事業のカーボンニュートラルで問題となるロジスティクス事業は、燃料と使用エネルギーを脱炭素化、もしくはクレジットによる排出ネットゼロで達成しています。使用するエネルギーは、風力、波力、太陽エネルギーに移行しています。又、検証済みカーボンクレジットを使用して、削減できないカーボンを相殺しています。日本では殆ど意識されていませんが、排出枠(権)の規定がない産業で自主的炭素市場から安価に長期で炭素クレジットを購入するスキームはカーボンニュートラル達成に大変重要な要素になっています。
▶ https://www.kitepackaging.co.uk/blog/kite-delivers-on-being-carbon-neutral-in-2021/
米国ワシントン州のタイヤリサイクル会社である「Prism Worldwide LLC」が「使用済みタイヤを再生ゴム又はプラスチックポリマーに変換する技術を開発(特許取得済み)」し、新たに外部から1,050万ドルの資金を調達した事が伝わっています。リサイクルされたゴムは「Prism Thermoplastic Rubber (PTR)」と呼ばれ、「ゴム又はプラスチックの製品の原料として供給する事ができる」、「最も効率的でクリーンなタイヤリサイクル技術で、需要の高い材料の再生と二酸化炭素排出量削減に貢献し、業界に大きな変革をもたらす」、としています。技術的には硫化物の「橋(鎖)」を「分解(破壊)」するのではなく、「再調整反応」をするだけでポリマーの鎖を保ったまま再生する、という方法のようです。調達資金は、新たに同技術の研究開発と商業利用の為に使われるようです。
▶ https://prismww.com/
米国とインドの地方紙がマイクロプラスチックの汚染について伝えています。マイクロプラスチックは河川や海洋に広く存在し、酒類、塩、甲殻類、或いは飲料水などの食品や飲料に広く存在しています。Friends of the Earthの報告によると、場所にもよりますが、人は1週間に5グラム程度のプラスチックを(体内に)消費している、という事です。5gというのは、クレジットカードの1枚相当の量です。インドのグジャラート州でも、科学者を中心に調査が行われ、塩の中に多くのマイクロプラスチックが混入しているというデータが出た事が報道されています。グジャラート州はインドの76%の塩を生産しています。

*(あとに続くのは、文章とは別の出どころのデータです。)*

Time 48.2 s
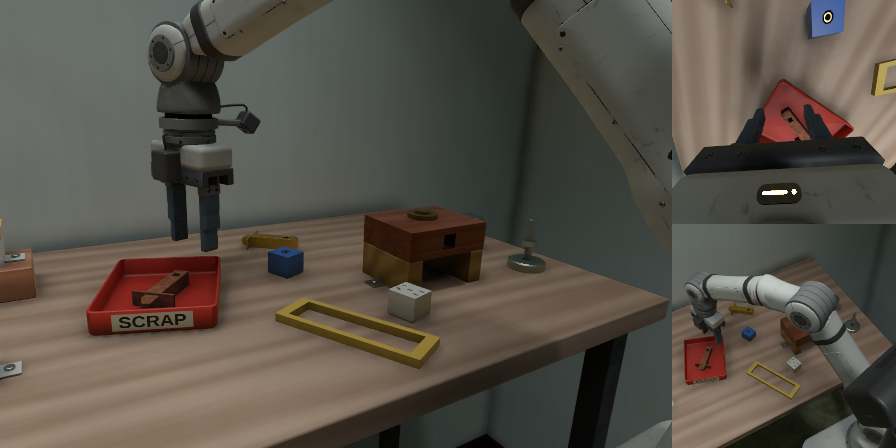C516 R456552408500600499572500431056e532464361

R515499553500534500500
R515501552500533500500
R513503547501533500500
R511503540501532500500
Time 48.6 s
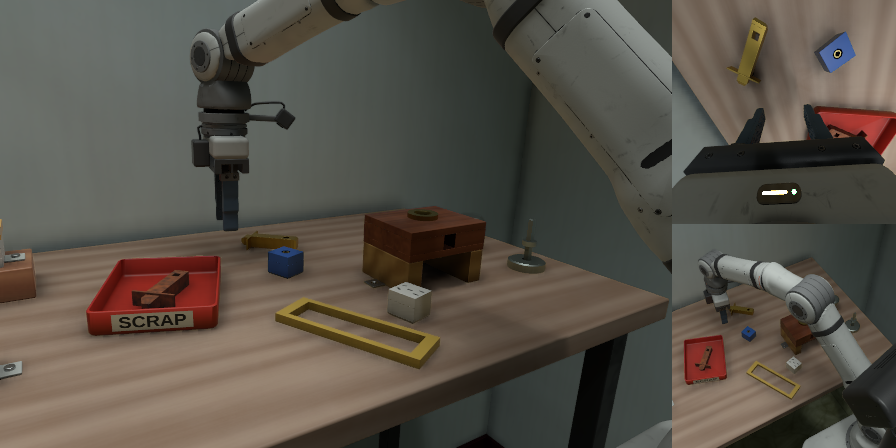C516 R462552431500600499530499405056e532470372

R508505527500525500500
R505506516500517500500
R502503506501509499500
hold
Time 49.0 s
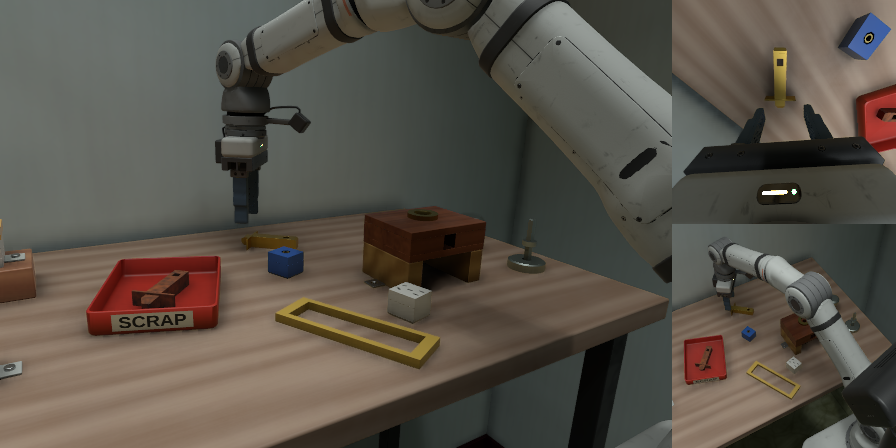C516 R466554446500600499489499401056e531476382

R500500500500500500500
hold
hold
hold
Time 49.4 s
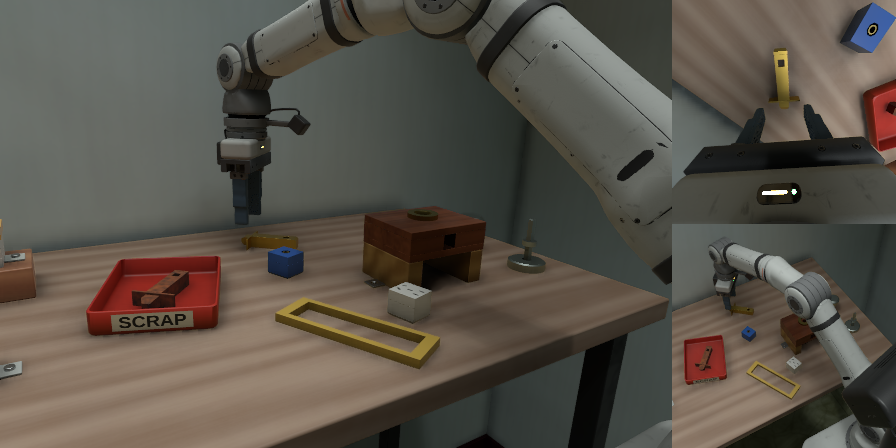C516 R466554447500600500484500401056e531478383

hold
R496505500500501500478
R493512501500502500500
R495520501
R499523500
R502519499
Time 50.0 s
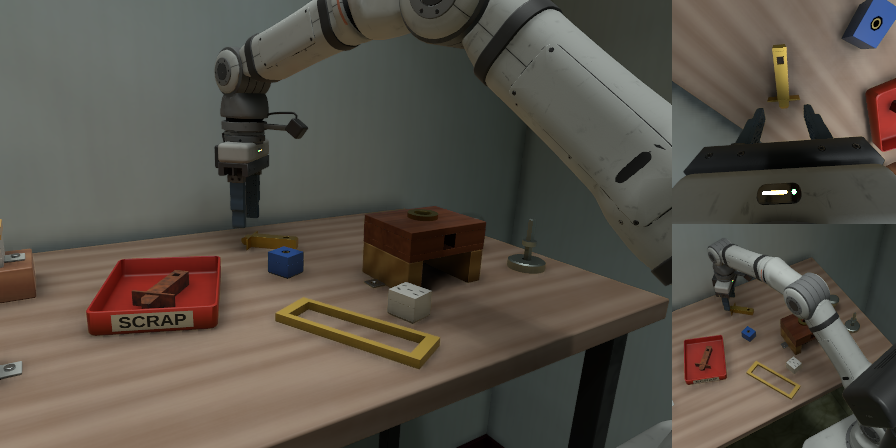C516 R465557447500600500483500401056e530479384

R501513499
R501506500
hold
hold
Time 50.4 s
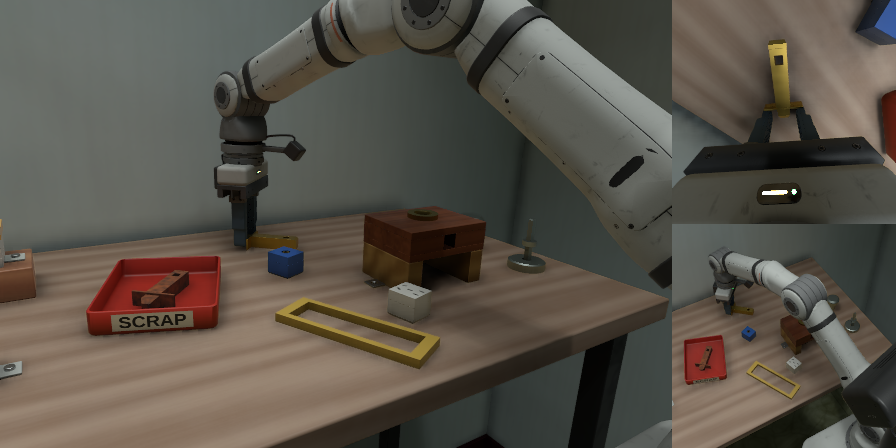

▶ https://www.cleveland.com/letters/2021/08/plastic-waste-is-a-huge-problem-making-profits-for-companies-but-no-one-else.html
▶ https://timesofindia.indiatimes.com/city/ahmedabad/plastic-in-salt-study-calls-for-better-processing/articleshow/85021387.cms
▶ https://timesofindia.indiatimes.com/city/ahmedabad/using-salt-you-are-taking-a-pinch-of-plastic/articleshow/85020552.cms
ゼロカーボンリチウムを生産するオーストリア/ドイツの「バルカンエナジー(Vulcan Energy)」が、ルノーとのオフテイク契約を発表しています。このオフテイク契約によって、バルカンエナジーがルノーに5年間リチウムを供給します。ルノーグループは2026年からドイツの地熱ブライン鉱床から年間6,000~17,000トンのリチウムを受け取る予定です。バルカンエナジーは先週、韓国の「LGエナジーソリューション(LGES)」とのリチウム供給の契約を結んでいます。LGESは、ポーランドのバッテリーセル工場で水酸化リチウムを処理することが出来、バルカンは2024年半ば迄に約5,000トンの水酸化リチウムを供給する予定です。LGESのバッテリーはルノーの電気自動車に搭載される可能性があります。各国と各地でギガ工場が相次いで発表されており、コバルトとリチウムの供給は現実的にその量をカバーできないと言われています。